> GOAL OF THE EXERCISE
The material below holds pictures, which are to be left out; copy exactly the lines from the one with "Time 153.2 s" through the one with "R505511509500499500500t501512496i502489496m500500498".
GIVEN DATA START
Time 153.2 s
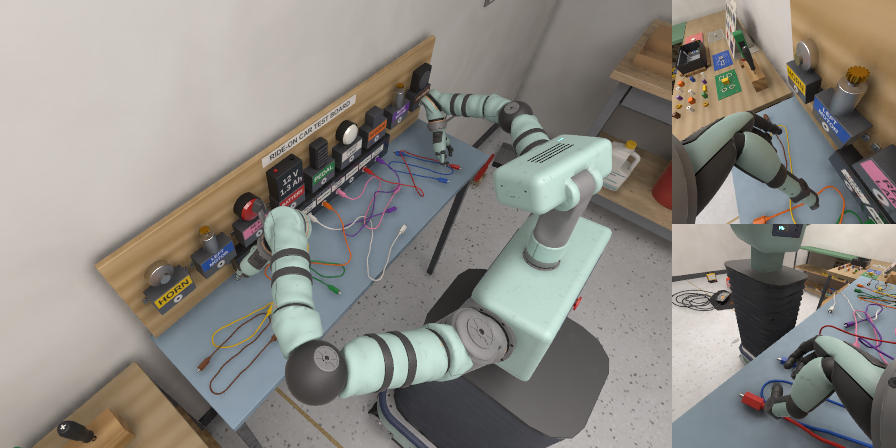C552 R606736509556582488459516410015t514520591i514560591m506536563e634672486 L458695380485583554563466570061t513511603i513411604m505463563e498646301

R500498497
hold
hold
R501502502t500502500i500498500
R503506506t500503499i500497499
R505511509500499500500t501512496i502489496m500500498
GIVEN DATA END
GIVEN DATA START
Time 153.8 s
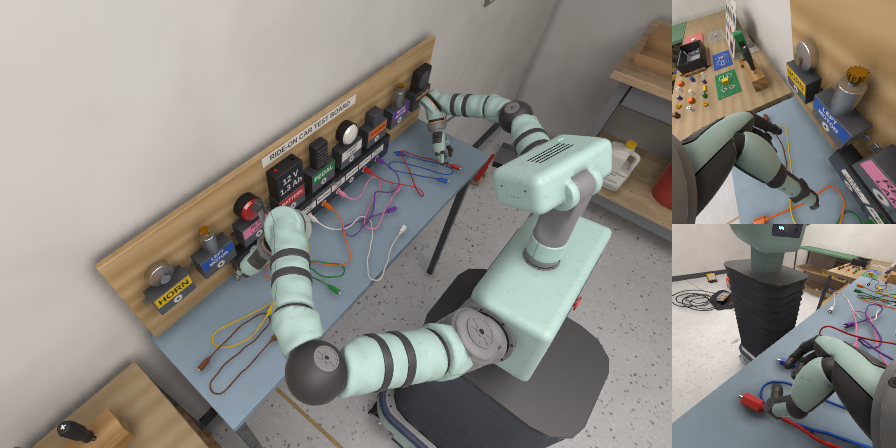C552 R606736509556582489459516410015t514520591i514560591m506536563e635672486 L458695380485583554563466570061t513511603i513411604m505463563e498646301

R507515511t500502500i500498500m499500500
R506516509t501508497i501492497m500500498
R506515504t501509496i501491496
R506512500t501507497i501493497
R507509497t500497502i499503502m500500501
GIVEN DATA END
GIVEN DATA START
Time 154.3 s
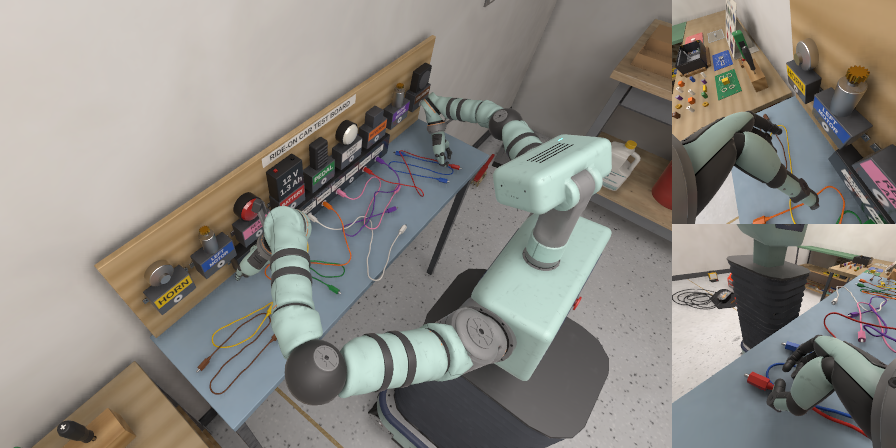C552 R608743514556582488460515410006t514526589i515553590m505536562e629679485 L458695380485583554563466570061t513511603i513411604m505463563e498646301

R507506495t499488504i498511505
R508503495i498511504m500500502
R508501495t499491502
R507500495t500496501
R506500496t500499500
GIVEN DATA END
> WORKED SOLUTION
Time 153.2 s
C552 R606736509556582488459516410015t514520591i514560591m506536563e634672486 L458695380485583554563466570061t513511603i513411604m505463563e498646301

R500498497
hold
hold
R501502502t500502500i500498500
R503506506t500503499i500497499
R505511509500499500500t501512496i502489496m500500498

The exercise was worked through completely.